En 2016, Charlie refait surface. En compagnie d’un nouveau groupe : l’Organ Grinder Swing. Et le style proposé est radicalement différent. Plus question de blues. Que ce soit aux accents empruntés à Chicago ou à la West Coast. Place au jazz. Le manouche. Celui popularisé par Django Reinhardt ; mais en y incorporant de l’orgue. On comprend mieux ainsi le patronyme choisi pour son nouveau combo. En fait l’Organ Grinder Swing se résume à deux musiciens : Lorenzo Farrell à l’orgue Hammond et J. Hansen à la batterie ainsi qu’aux percussions. En fait, Charlie réalise enfin son rêve en enregistrant un disque de jazz. Et il l’a réalisé en compagnie de la section rythmique des Nightcats ; en l’occurrence le bassiste Lorenzo Farrell, pour la circonstance essentiellement préposé aux claviers, et le drummer J Hansen. Influencé par Gene Krupa et Buddy Rich, ce dernier affiche une excellente technique. Le trio s’est enfermé aux studios Greaseland de Kid Andersen, à San José, pour concocter cet LP. Un disque recelant dix reprises et trois titres signés Baty!

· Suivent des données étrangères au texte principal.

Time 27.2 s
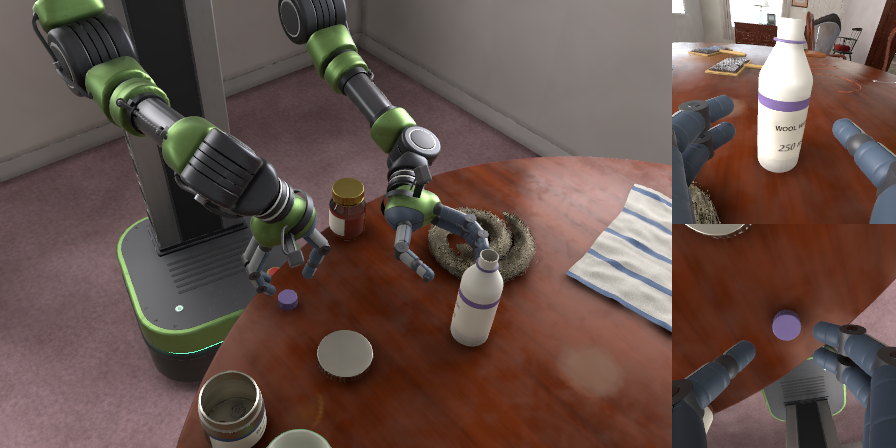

C’est d’ailleurs son "Skronky Tonk" qui ouvre la plaque. Charlie étale toute sa technique et surtout son talent dans le registre jazz, alors que Farrell brille sur l’orgue. Manifestement, il a bien assimilé le Memphis Swing de Jimmy Smith et de Booker T. Vieux standard du jazz, "How high the moon" date de 1940. Lionel Hampton, Ella Fitzgerald, Benny Goodman et bien d’autres l’ont interprété. Baty se montre particulièrement à l’aise tout au long de cette version technique et sophistiquée. J Hansen ne l’est pas moins derrière ses fûts. Signé Jacob Bittencourt (NDR : c’est un compositeur brésilien), "Receita de Samba" véhicule les accents exotiques d’une samba. Tout comme "Um a Zero". "Nuages" constitue certainement un des morceaux les plus remarquables de Django Reinhardt. Tout au long de cette cover respectueuse et chargée de feeling, on y retrouve cette douceur naturelle. "Pennies from heaven" est un autre traditionnel issu des années 30. Bing Crosby, Billie Holiday, mais aussi Frank Sinatra, l’avaient inclus dans leur répertoire. Impeccablement adapté, ce morceau de jazz est manifestement contaminé par le blues. Baty s’autorise un nouvel exercice de style sur son "Gerontology". Fondateur du Modern Jazz Quartet, John Lewis était un pianiste de jazz. Cet Américain avait composé "Django", en hommage à son maître. Charlie nous en accorde une lecture lumineuse à la six cordes. Charlie Christian est un autre célèbre guitariste de jazz ; l’un des tous premiers gratteurs à avoir amplifié son instrument. La cover de son "Swing to Bop"est de toute bonne facture. Tout comme "Broadway", un autre classique, qui figurait au répertoire de Count Basie et son orchestre. "Cobalt Blues" constitue certainement la plage la plus blues de l’elpee. Signée Baty, elle permet à Farrell de tirer son épingle du jeu. Et on épinglera encore deux autres reprises ; celle du célèbre "Misty", pour lequel le pianiste Erroll Garner avait décroché un succès, et du "Flyin’ home" de Benny Goodman. Excellent dans le style !

 

Little Charlie

That´s big!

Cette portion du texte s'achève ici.